A fronte di serie censure difensive svolte in appello in maniera argomentata non sarebbe sufficiente richiamare il ben noto – e severo – principio di diritto in effetti esistente, secondo il quale «Il datore di lavoro, quale responsabile della sicurezza dell’ambiente di lavoro, è tenuto ad accertare la corrispondenza ai requisiti di legge dei macchinari utilizzati, e risponde dell’infortunio occorso ad un dipendente a causa della mancanza di tali requisiti, senza che la presenza sul macchinario della marchiatura di conformità “CE” o l’affidamento riposto nella notorietà e nella competenza tecnica del costruttore valgano ad esonerarlo dalla sua responsabilità» (Sez. 4, n. 37050 del 12/06/2008, Vigilardi e altro, Rv. 241020, in conformità v. Sez. 4, n. 26247 del 30/05/2013, Magrini, Rv. 256948; Sez. 4, n. 22249 del 14/03/2014, Enne e altro Rv. 259229), dovendo i Giudici di appello “calare” tale principio, al quale occorre certo dare continuità, nella concreta vicenda in esame e “misurasi” effettivamente con l’impugnazione.

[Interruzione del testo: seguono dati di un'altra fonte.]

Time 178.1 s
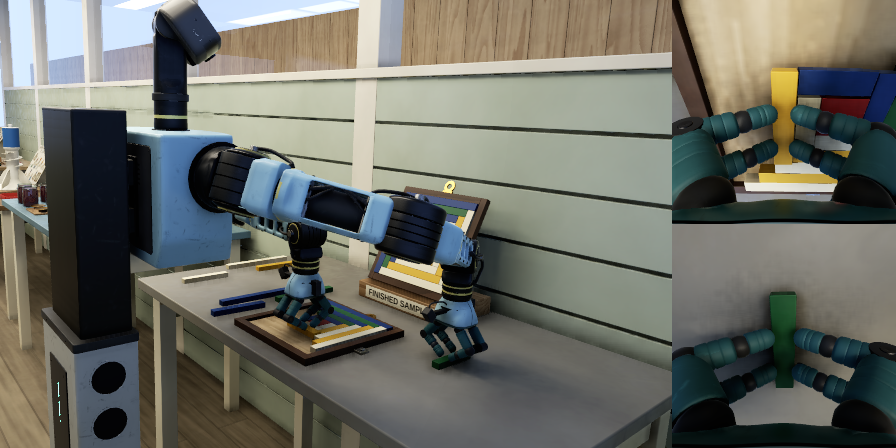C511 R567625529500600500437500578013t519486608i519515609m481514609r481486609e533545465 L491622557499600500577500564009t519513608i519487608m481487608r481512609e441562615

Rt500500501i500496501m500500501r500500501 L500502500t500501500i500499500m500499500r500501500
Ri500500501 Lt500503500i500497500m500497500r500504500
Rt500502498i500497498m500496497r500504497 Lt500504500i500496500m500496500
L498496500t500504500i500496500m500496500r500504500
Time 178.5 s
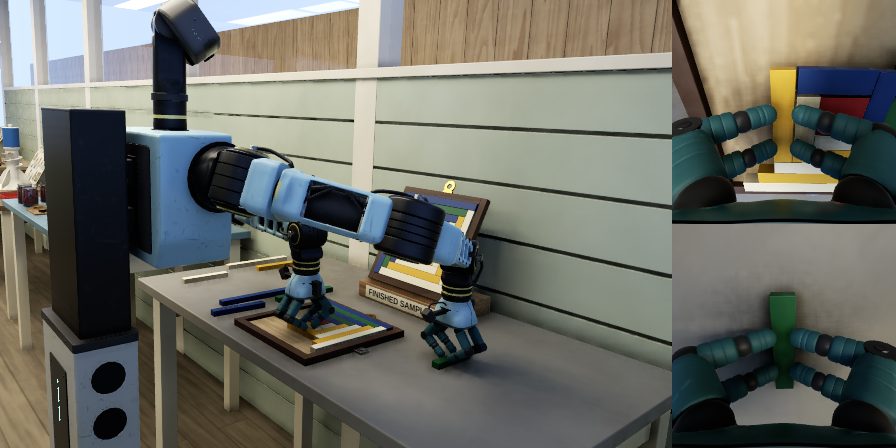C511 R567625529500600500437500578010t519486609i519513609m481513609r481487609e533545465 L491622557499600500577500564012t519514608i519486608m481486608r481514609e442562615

Per contro, in sole due pagine e due righe (pp. 5-6 e prime due righe di p. 7) la sentenza impugnata si è limitata ad una insoddisfacente editio minor della – assai più ampia ed argomentata – decisione del Tribunale, sostanzialmente ignorando i rilievi difensivi svolti nell’impugnazione di merito.
Discende, di necessità, l’annullamento della sentenza impugnata, con rinvia per nuovo esame alla Corte d’appello di Firenze – altra Sezione.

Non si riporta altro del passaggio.